Recent Observations: California Nebula



I have not posted anything recently, partly from inactivity and partly because I’ve been experimenting with new techniques and filters. I have been playing with observations of very specific spectral lines (called narrow-band observations) and then merging this information into RGB images. I have a preferred way to “merge” the images that is probably not kosher, but produces images that I prefer.
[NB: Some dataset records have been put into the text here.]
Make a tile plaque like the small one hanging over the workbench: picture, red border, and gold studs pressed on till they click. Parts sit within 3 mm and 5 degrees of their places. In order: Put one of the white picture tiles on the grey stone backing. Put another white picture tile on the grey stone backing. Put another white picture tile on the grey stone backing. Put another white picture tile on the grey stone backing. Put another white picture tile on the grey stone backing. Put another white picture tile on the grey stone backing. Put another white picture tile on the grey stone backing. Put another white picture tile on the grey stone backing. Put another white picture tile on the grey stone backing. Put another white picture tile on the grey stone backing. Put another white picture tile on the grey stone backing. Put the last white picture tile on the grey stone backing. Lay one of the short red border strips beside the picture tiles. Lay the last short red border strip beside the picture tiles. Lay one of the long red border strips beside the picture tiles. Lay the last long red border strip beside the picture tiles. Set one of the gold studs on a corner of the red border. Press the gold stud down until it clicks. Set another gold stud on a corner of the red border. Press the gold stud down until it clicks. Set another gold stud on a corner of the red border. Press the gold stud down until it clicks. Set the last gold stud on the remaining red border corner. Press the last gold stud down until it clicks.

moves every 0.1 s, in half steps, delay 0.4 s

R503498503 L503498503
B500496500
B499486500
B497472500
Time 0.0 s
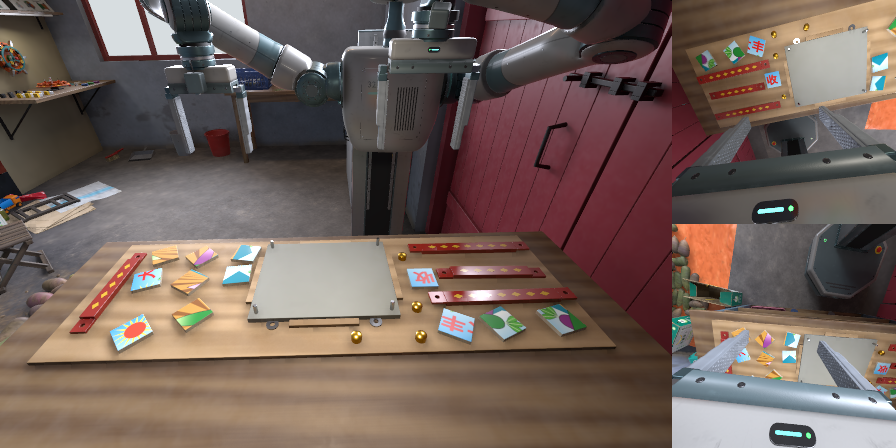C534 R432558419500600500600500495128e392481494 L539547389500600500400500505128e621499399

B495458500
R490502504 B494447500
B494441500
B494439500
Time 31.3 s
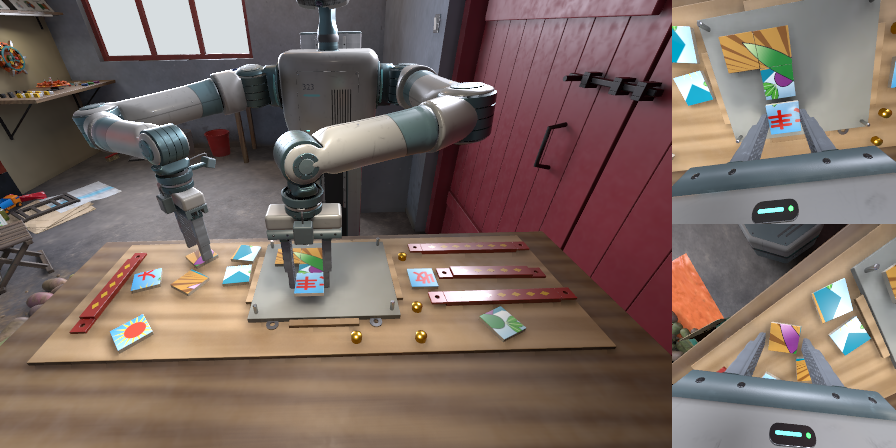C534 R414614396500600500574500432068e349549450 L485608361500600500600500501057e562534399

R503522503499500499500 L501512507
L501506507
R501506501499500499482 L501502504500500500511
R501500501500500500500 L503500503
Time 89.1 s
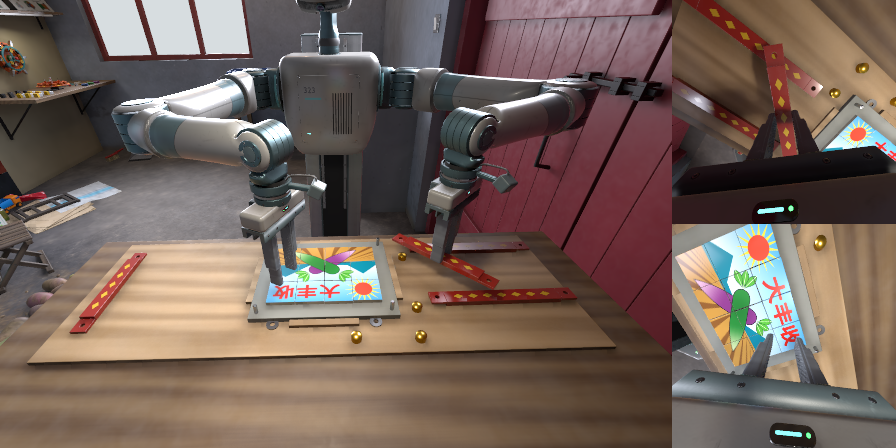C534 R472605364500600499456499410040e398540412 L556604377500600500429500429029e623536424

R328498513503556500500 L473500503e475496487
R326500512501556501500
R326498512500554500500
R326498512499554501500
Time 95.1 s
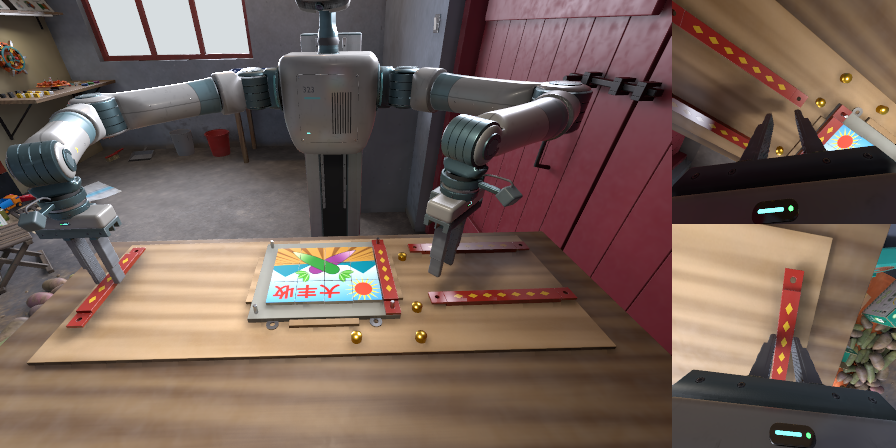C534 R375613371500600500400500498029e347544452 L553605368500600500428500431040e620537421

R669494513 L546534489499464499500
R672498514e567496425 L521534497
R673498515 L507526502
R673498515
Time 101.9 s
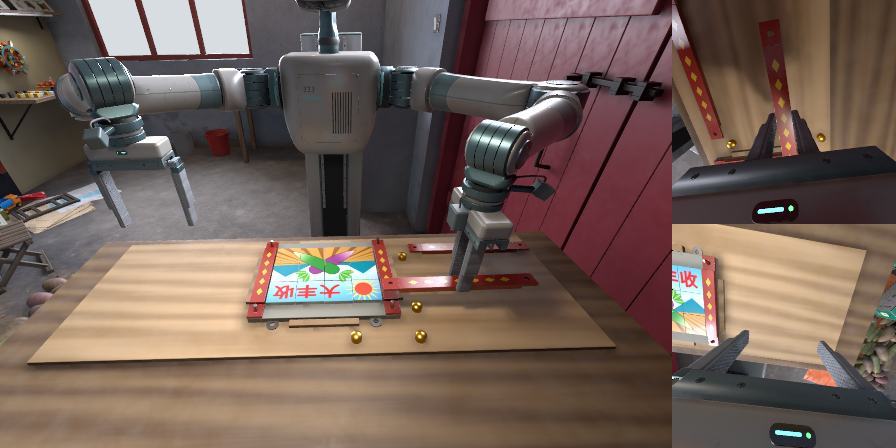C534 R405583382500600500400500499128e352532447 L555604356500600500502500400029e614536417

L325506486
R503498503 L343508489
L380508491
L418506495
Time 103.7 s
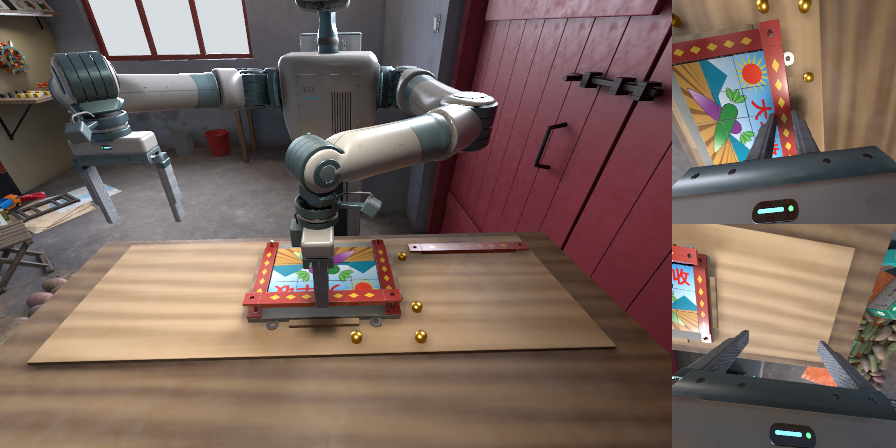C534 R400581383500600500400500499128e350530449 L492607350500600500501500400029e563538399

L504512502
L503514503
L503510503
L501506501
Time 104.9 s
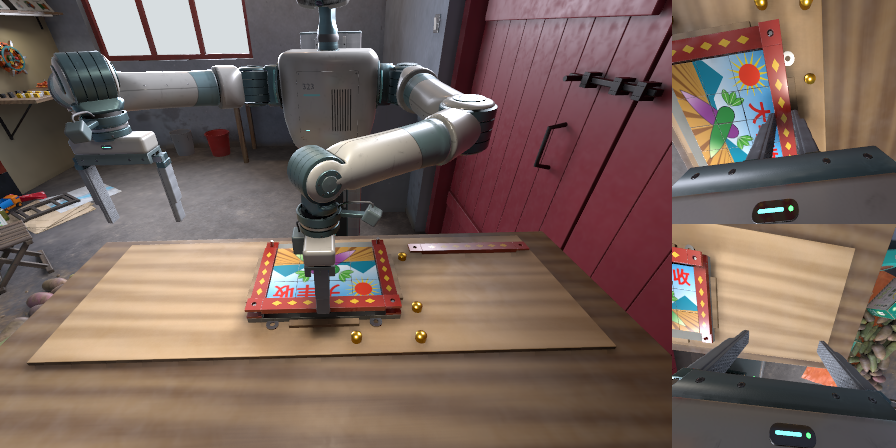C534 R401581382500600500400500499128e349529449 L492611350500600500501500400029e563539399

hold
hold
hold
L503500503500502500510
The image today is the California Nebula (NGC 1499/Sh2-220), an emission nebula located in the constellation Perseus that is supposed to look something like the geographical outline of the state of California. This was one of my first targets successfully imaged, and I remembered posting it on Facebook back in 2019. I later realized that the image had a lot of “features” that were the result of poor image processing techniques (manual intervention in fact). It looked cool but was really garbage. Subsequent images were of a much higher quality, but it still looked like a big blob of red colour. I started calling it the Sashimi nebula – a slice of red. This sashimi was missing the Wasabi – it was too bland.


This nebula is popular with astrophotographers because it is easy to observe. It is hard to observe visually because it spans a large area and is not bright enough. It was discovered by Barnard in 1884. It is a nebula in the Milky Way, close to us at only 1000 light-years. The nebula is quite big, at 2 ½ degrees long. Recall that the moon is roughly half a degree in diameter. This image cuts off some of the dimmer parts of the nebula.


The emission is almost completely at the red colour of the Hydrogen-Alpha line at 656.28 nm. I use a filter that allows this frequency through and virtually nothing else. In addition, I have used my “one shot colour” camera. Other emission lines seem so faint that it wasn’t worth trying to capture them.


This evening I looked at the images of this nebula in Wikipedia and on several astronomy sites. I prefer the image here to any and all images I've seen. I haven't seen a Hubble one, though.


Image captured on September 9 and October 2, 2022. Telescope RASA11, Cameras ZWO ASI6200 MC and MM. H-Alpha filter used with the Mono camera.